Mylan to buy Abbott generic line in $5.3B deal

  • Associated Press July 14, 2014
This file photo shows the exterior of Mylan Inc.’s new Robert J. Coury Global Center in Southpointe II, which officially opened in early December. The company said Monday it is purchasing Abbott Laboratories’ generic line of pharmaceuticals sold in developed countries for $5.3 billion. - Observer-Reporter Order a Print

PITTSBURGH – Generic drugmaker Mylan is buying Abbott Laboratories’ generic-drugs business in developed markets for stock valued at about $5.3 billion.

Mylan said Monday that the deal will diversify and expand its business outside the United States. The combined company will be organized in the Netherlands, which will help reduce its tax expenses. The company will keep its headquarters in Southpointe, Cecil Township.

The deal is expected to lower Mylan’s tax rate to 20 percent to 21 percent in the first full year, and to the high teens after that.

Several other U.S. companies are using mergers to reincorporate in countries with lower tax rates. These moves are raising concerns among U.S. lawmakers because they can cost the federal government billions in tax revenue.

The business to be acquired by Mylan encompasses more than 100 generic and specialty drugs sold in Europe, Japan, Canada, Australia and New Zealand. Some of the products include Creon, Influvac, Brufen, Amitiza and Androgel.

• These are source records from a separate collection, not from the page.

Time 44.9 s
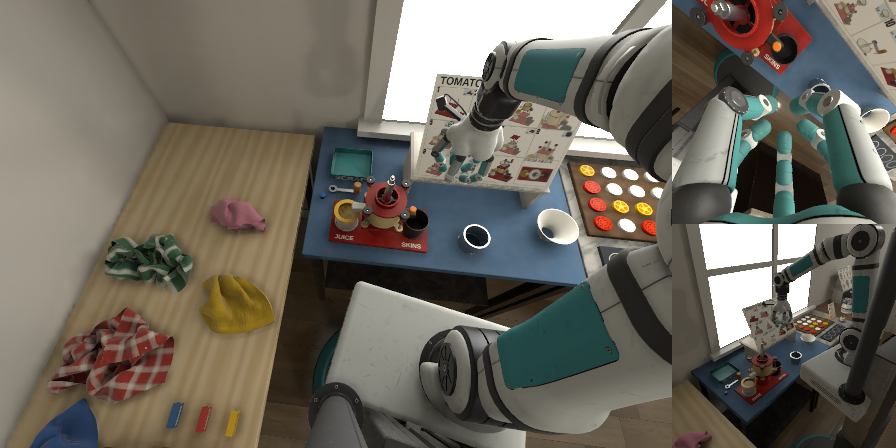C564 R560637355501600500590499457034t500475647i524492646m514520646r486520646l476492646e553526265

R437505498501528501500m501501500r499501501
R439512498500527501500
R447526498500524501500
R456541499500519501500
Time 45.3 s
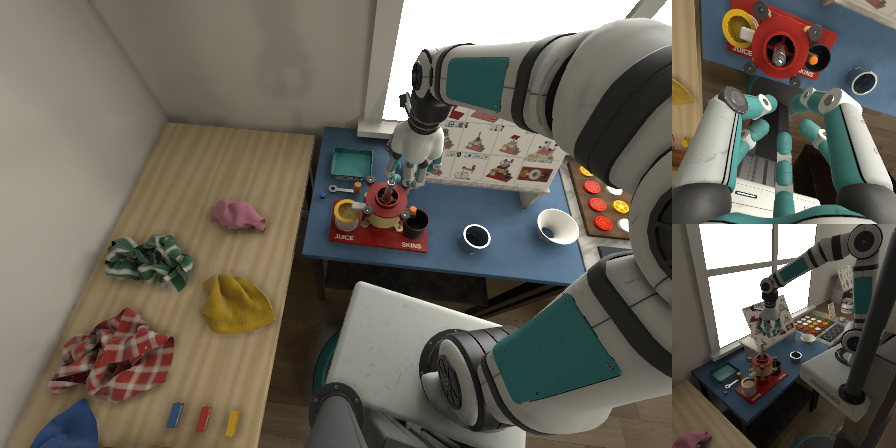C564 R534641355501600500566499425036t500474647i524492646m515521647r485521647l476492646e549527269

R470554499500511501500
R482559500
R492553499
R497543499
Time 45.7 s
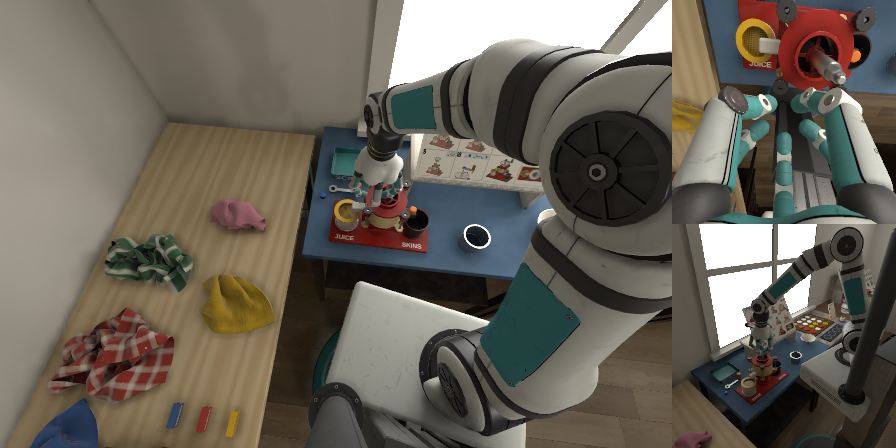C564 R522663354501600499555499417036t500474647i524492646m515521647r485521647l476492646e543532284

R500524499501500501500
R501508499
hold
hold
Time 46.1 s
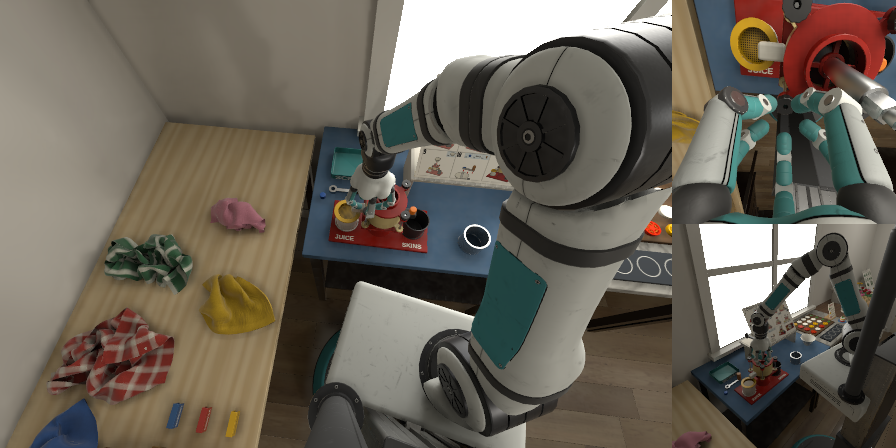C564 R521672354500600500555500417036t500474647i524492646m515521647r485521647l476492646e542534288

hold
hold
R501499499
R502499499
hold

It also includes manufacturing plants in France and Japan.

The portfolio of products accounted for about $2 billion in sales last year.

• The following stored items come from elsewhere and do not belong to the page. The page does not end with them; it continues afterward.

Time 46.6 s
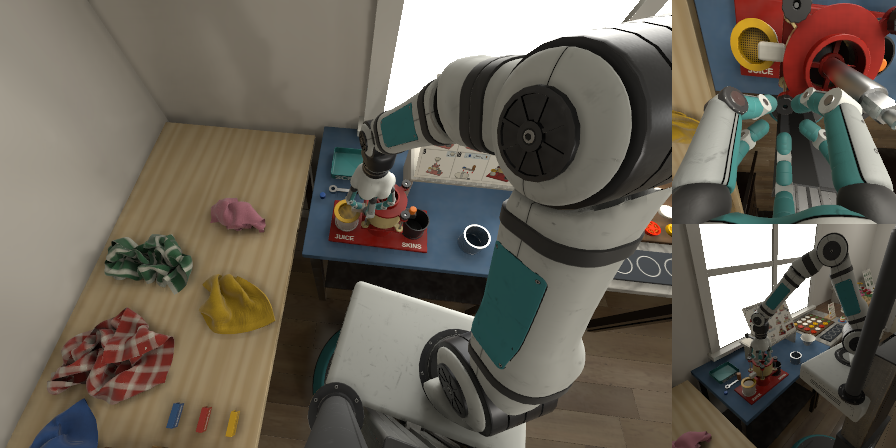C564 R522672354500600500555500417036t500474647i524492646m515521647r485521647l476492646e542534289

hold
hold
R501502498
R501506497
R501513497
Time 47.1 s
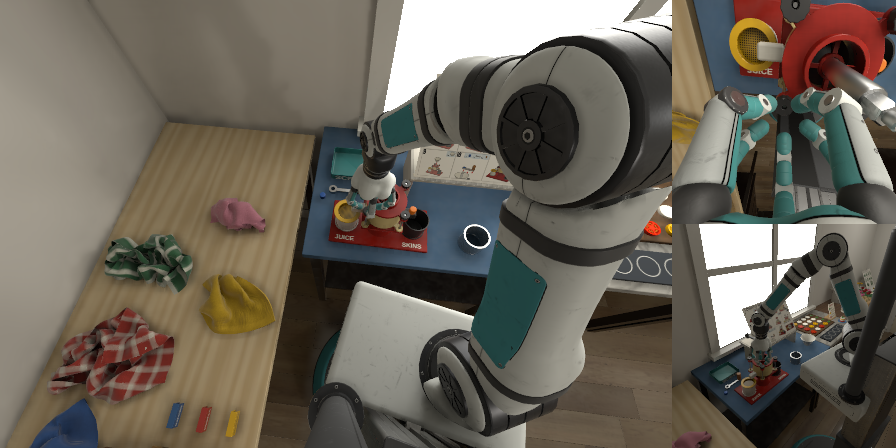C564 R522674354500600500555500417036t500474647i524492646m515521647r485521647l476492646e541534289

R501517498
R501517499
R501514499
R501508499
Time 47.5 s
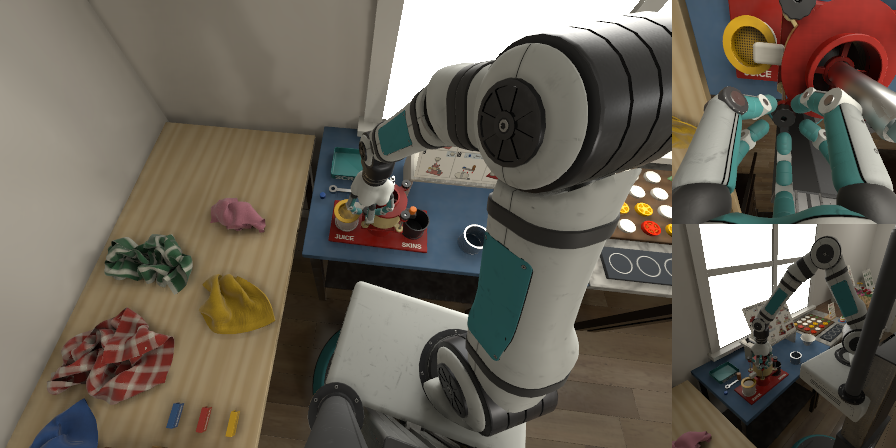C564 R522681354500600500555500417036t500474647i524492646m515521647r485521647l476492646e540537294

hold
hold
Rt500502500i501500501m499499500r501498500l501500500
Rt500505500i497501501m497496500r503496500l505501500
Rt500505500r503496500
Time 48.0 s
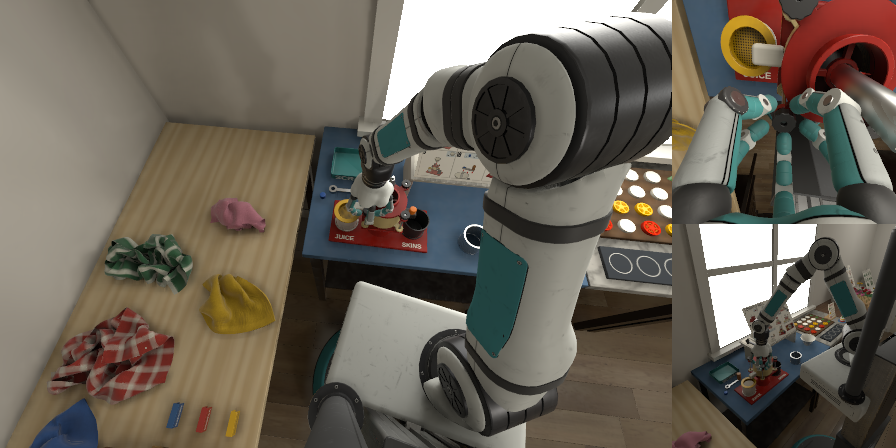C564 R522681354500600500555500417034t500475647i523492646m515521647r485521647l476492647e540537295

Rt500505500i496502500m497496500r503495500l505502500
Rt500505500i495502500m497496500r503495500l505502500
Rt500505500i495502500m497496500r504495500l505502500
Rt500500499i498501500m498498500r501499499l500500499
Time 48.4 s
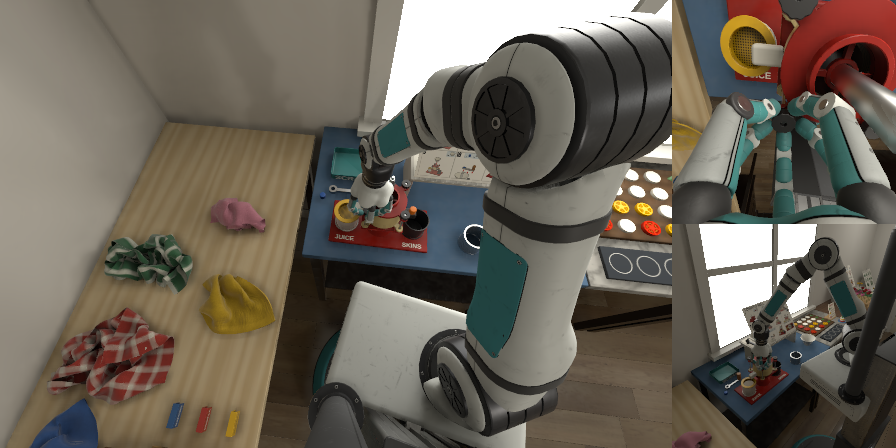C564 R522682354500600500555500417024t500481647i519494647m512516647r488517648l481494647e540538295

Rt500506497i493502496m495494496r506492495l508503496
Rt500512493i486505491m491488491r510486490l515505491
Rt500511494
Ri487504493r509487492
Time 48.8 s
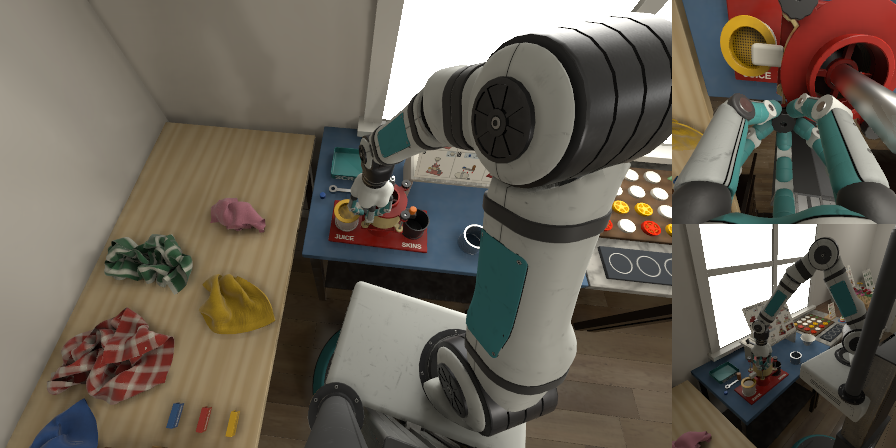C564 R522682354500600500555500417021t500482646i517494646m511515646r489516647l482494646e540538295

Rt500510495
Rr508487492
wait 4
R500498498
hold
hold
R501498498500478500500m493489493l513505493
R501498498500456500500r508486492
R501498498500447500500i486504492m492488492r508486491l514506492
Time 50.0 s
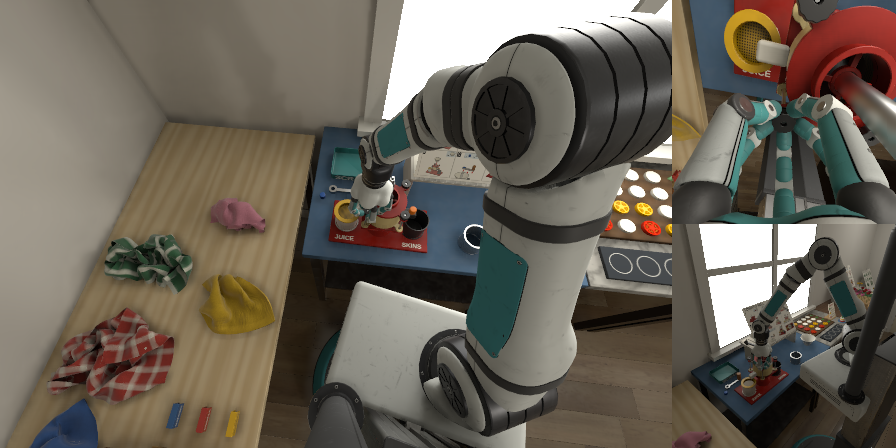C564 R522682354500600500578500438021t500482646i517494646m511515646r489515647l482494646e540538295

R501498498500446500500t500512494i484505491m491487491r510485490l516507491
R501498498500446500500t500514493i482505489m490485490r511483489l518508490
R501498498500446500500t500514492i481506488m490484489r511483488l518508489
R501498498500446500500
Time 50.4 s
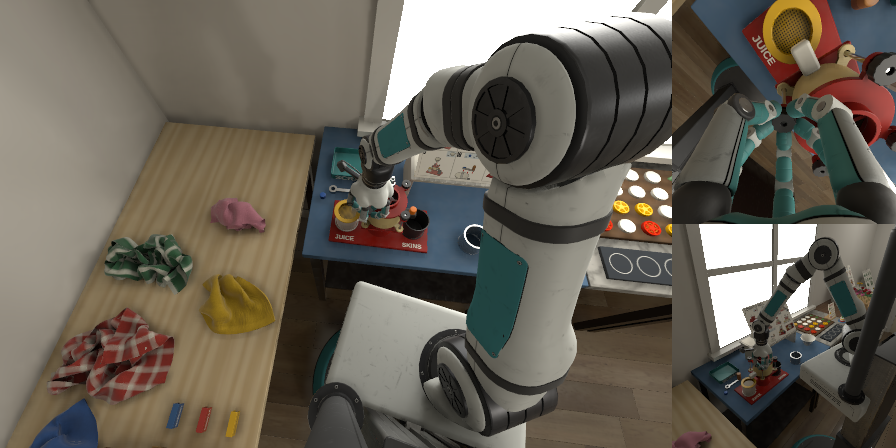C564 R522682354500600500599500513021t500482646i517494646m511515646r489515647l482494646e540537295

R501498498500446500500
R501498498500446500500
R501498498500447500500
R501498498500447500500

Abbott is keeping its branded generic drug business in emerging markets. That business had 2013 sales of $2.9 billion. It is also keeping its other businesses and products in developed markets.

Abbott will own about 21 percent of the combined Mylan company – which will be called Mylan NV – but does not intend to remain a long-term shareholder. Shares of Mylan NV will trade on the Nasdaq under Mylan’s existing ticker symbol, “MYL.”

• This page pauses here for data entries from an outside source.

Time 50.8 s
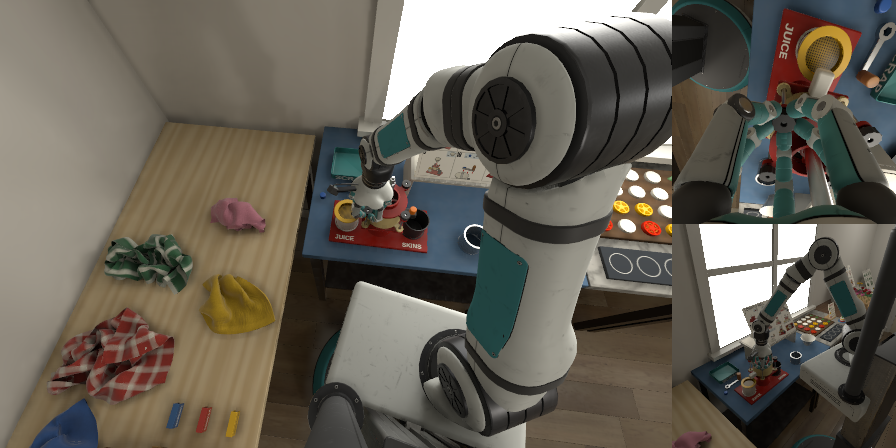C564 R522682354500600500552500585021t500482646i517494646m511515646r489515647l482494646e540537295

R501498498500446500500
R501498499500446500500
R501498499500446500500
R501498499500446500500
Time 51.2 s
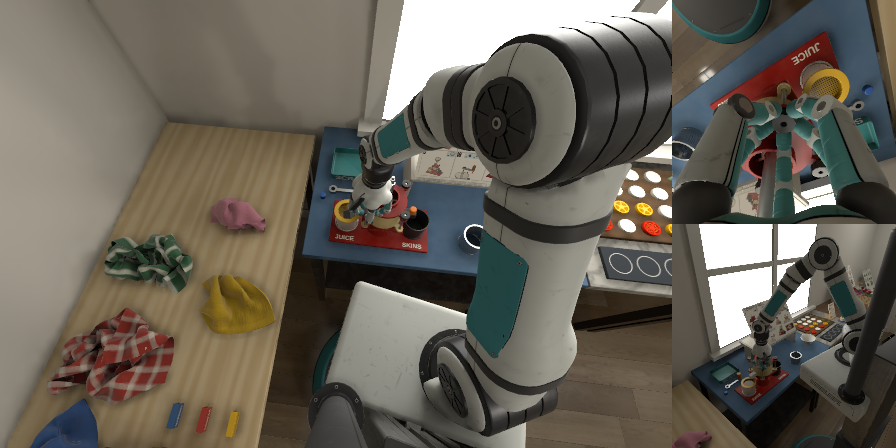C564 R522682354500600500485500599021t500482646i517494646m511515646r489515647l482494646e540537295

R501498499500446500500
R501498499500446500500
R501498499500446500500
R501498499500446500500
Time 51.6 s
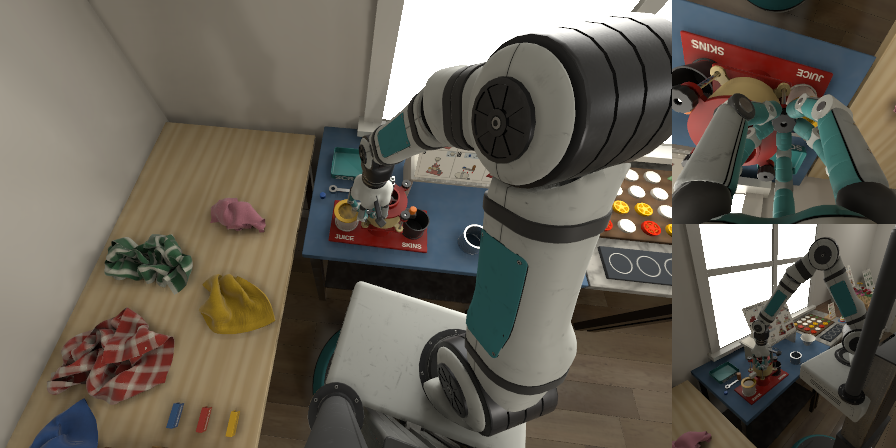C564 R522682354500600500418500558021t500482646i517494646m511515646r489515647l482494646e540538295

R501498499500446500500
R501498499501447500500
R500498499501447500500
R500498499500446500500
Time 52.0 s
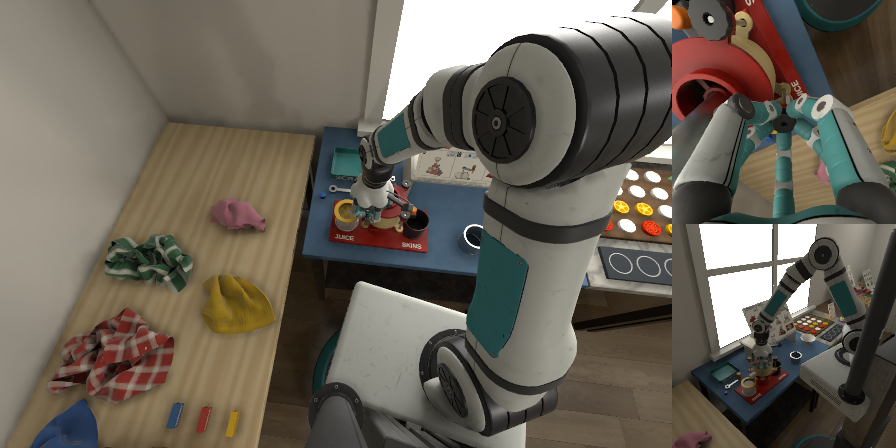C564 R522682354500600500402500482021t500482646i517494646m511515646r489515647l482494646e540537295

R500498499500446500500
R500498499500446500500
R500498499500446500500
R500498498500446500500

The transaction is expected to about double Mylan’s revenue in Europe by strengthening its presence in countries such as Italy, the U.K., Germany, France, Spain and Portugal. It also is expected to more than double Mylan’s revenue in Canada and Japan, and strengthen its business in Australia and New Zealand. The deal also gives Mylan a meaningful presence in the specialty and branded generics market in Central and Eastern Europe.

The deal is expected to close in early 2015. It is expected to immediately add to Mylan’s earnings, to the tune of about 25 cents per share in adjusted earnings in the first year, increasing through 2018.